CAREER: Neural Computational Imaging - A Path Towards Seeing Through Scattering
University Of Maryland, College Park, College Park MD
Investigators
Abstract
Imaging through scattering is arguably the most important open problem in applied optics. If one could overcome scattering and other optical aberrations, one could (a) see through tissue to observe "biology in action" at cellular scale; (b) see through fog, smoke, and inclement weather to safely navigate in adverse conditions; (c) see through the atmosphere to allow ground-based telescopes to outperform James Webb for a fraction of the cost; and (d) see through thin fiber bundles to enable minimally invasive endoscopy. The physics of scattering is now relatively well-understood and the obstacles to effectively image through scattering are primarily computational in nature: Existing algorithms cannot efficiently disentangle measurements of scattered photons to recover the underlying structure of a time-varying three-dimensional scene hidden behind a scattering medium. This project develops a collection of signal processing and machine learning innovations to broadly address this challenge. This project also develops a portable imaging-through-scattering demonstrator that will be used to engage high-school and undergraduate students in STEM. It also supports the development of a new hands-on cross-disciplinary undergraduate computational-imaging course that will improve US workforce development. The overarching goal of this project is to develop a "neural computational imaging" framework capable of solving challenging, high-dimensional, non-stationary computational-imaging problems. The framework consists of three key innovations: First, functional neural signal representations will be used to capture and exploit a signal's low-dimensional structure and temporal regularity without explicit models. Second, neural forward operators will provide an interpretable, computationally efficient, and easy-to-calibrate approach to model non-stationary imaging inverse problems.

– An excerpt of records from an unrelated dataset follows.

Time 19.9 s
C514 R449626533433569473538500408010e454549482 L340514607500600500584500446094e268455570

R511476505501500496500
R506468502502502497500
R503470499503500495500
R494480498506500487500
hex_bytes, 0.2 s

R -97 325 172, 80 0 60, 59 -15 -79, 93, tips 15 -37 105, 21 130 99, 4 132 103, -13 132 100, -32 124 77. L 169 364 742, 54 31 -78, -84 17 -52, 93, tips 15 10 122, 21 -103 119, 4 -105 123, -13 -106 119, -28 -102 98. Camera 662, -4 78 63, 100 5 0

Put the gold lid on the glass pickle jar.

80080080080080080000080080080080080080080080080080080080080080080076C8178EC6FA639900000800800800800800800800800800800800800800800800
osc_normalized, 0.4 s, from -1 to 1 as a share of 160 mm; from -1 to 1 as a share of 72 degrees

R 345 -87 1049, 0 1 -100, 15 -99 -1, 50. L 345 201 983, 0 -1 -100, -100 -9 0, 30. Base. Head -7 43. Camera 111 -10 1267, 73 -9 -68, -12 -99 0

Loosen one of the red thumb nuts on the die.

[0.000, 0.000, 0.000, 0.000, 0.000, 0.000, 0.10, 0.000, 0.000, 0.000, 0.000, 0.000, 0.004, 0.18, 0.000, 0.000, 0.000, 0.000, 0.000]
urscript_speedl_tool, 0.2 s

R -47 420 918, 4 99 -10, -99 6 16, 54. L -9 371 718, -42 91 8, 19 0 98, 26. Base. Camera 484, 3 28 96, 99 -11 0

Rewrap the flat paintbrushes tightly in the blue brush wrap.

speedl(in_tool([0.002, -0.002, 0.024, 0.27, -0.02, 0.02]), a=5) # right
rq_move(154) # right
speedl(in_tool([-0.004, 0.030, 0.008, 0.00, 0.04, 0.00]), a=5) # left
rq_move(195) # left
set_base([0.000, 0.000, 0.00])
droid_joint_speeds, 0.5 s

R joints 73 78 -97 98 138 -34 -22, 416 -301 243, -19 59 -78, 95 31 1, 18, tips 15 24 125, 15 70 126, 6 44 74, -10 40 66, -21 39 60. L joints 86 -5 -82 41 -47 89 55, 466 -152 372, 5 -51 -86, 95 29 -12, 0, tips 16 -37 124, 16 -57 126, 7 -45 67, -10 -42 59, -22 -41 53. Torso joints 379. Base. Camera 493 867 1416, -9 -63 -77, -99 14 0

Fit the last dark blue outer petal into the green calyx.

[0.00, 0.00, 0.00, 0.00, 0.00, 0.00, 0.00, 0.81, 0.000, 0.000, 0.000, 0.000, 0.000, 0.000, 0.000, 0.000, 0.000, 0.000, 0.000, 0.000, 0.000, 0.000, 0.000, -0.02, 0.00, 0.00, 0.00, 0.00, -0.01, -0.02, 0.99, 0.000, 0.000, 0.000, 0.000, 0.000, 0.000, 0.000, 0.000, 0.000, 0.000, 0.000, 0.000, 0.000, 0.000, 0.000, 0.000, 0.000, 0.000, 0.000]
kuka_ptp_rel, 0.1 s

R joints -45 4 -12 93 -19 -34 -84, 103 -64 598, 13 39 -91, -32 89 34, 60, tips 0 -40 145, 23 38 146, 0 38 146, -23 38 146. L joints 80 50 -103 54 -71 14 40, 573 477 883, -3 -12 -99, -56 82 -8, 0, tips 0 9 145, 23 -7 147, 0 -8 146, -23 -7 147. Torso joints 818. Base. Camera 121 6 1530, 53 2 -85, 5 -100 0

Finally, self-supervised learning will be used to extract data-driven priors in imaging applications where ground-truth images/signals are not available. Collectively, these innovations are expected to provide breakthrough imaging-through-scattering capabilities for use in national defense, remote sensing, robotics, astronomy, microscopy, endoscopy, pathology, and other applications. This award reflects NSF's statutory mission and has been deemed worthy of support through evaluation using the Foundation's intellectual merit and broader impacts review criteria.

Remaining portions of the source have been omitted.